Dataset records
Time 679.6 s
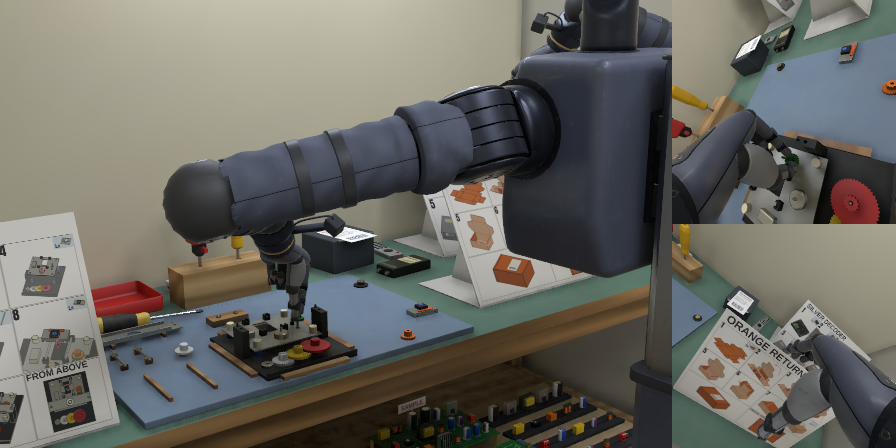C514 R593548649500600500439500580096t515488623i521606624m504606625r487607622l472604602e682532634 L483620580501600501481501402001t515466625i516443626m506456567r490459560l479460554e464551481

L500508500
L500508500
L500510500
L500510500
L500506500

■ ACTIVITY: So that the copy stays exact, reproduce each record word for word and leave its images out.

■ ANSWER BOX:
Time 679.6 s
C514 R593548649500600500439500580096t515488623i521606624m504606625r487607622l472604602e682532634 L483620580501600501481501402001t515466625i516443626m506456567r490459560l479460554e464551481

L500508500
L500508500
L500510500
L500510500
L500506500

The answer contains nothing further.